We are using libsmbclient to talk to Windows share, It works perfectly fine with regular DFS environment. But in case of DFS with replication environment, we are getting some issues with the way referrals are managed, Here is what we do >> file = smbc_getFunctionOpen(c)(c, smb_path, O_RDWR|O_TRUNC, 0666); .. .. if((smbc_getFunctionFstat(c)(c, file, pSt)) < 0) .. .. while(//chunk by chunk) writtenLen = smbc_getFunctionWrite(c)(c, file, writebuf, len); >> Our understanding is, trans2_reqeust Get_Dfs_referral is made for each of the smbclient api's. AD returns referrals in different order for subsequent calls and the request ends up on to a different member server. And so in the above case smbc_write fails with EBADF (errno 9) cli_resolve_path always calls cli_dfs_get_referral and is taking the first referral from the responded referral list.. Is there any control over the referrals? We basically want every call to stick to one server always (until the server is active)..

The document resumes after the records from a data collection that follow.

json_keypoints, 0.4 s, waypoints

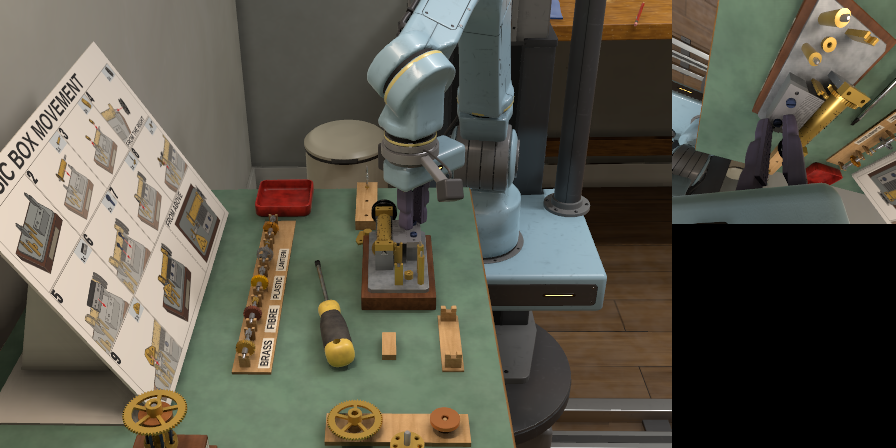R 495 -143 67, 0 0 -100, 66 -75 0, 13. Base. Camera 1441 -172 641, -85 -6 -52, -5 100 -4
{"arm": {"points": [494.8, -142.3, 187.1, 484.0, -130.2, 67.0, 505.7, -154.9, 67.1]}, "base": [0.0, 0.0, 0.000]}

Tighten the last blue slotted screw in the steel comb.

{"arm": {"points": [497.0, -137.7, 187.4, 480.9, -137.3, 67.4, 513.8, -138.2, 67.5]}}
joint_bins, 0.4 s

Created attachment 9785 [details] Patch proposal for fixing the issue related to DFS link The issue mentioned in the description is found to be happening due to libsmbclient resolving to referrals on every request. So if SMBC_Open() goes to one referral server and does connection, the SMBC_Read() will try to get the referral list again. It will cause confusion as the context obtained (like tid) in the previous connection will not go well with the new server connection. To fix this, now looking for the connection and re-using it. This change also include checking for the server alive status before using that connection.

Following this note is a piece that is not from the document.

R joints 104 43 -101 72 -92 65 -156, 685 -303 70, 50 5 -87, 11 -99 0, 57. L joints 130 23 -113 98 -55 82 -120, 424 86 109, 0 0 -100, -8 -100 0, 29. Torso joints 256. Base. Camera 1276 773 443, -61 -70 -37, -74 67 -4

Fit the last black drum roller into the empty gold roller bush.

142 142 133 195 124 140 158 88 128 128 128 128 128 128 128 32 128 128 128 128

metze: do you have some time to have a look at the patch here? This looks a bit tricky...
(In reply to hargagan from comment #1) In general I like the patch, but there are a few things I'd like to change before pushing: - fix build failure from the d_printf("Unable to follow dfs referral" statement. - free allocated dfs_refs memory in exit paths. - Remove the cached connection check (cli_echo). + IMO it shouldn't be done at this layer. - move cm_find / cm_connect logic closer together. - fix minor white-space / formatting issues.

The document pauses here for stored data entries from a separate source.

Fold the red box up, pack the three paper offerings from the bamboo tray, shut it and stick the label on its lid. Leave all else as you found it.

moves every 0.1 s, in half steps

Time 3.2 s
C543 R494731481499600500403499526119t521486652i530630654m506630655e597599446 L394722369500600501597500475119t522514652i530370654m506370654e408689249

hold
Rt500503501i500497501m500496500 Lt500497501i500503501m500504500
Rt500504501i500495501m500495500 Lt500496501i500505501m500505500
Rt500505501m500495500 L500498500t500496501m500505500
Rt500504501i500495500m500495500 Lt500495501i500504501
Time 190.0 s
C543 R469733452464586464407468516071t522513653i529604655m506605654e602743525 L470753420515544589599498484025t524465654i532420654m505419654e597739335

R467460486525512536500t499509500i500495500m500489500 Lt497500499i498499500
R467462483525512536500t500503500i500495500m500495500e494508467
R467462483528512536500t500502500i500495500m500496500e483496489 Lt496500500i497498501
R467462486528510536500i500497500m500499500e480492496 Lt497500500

Created attachment 10620 [details] new patch addressing points in comment#3 I'll start work on a simple test for this.
Created attachment 10624 [details] simple test, based on examples/libsmbclient/teststat3.c This test successfully reproduces the issue and demonstrates the effectiveness of the fix.
Comment on attachment 10620 [details] new patch addressing points in comment#3 Fix is now upstream - marking obsolete. Maintenance back-ports to follow.
Created attachment 10632 [details] fix for 4-2-test branch, cherry-picked from master
Created attachment 10633 [details] fix for 4-1-test branch, cherry-picked from master
Created attachment 10634 [details] fix for 4-0-test branch, slightly modified from master - no smbXcli_tcon context
Created attachment 10635 [details] fix for 3-6-stable branch, modified from master - just in case it's useful to others maintaining the 3.6 series
Comment on attachment 10632 [details] fix for 4-2-test branch, cherry-picked from master LGTM.
Comment on attachment 10633 [details] fix for 4-1-test branch, cherry-picked from master LGTM.
Comment on attachment 10634 [details] fix for 4-0-test branch, slightly modified from master - no smbXcli_tcon context LGTM.
Re-assigning to Karolin to include in 4.0.next, 4.1.next, 4.2.0.
Pushed to autobuild-v4-[0|1|2]-test.
Pushed to all branches. Closing out bug report. Thanks!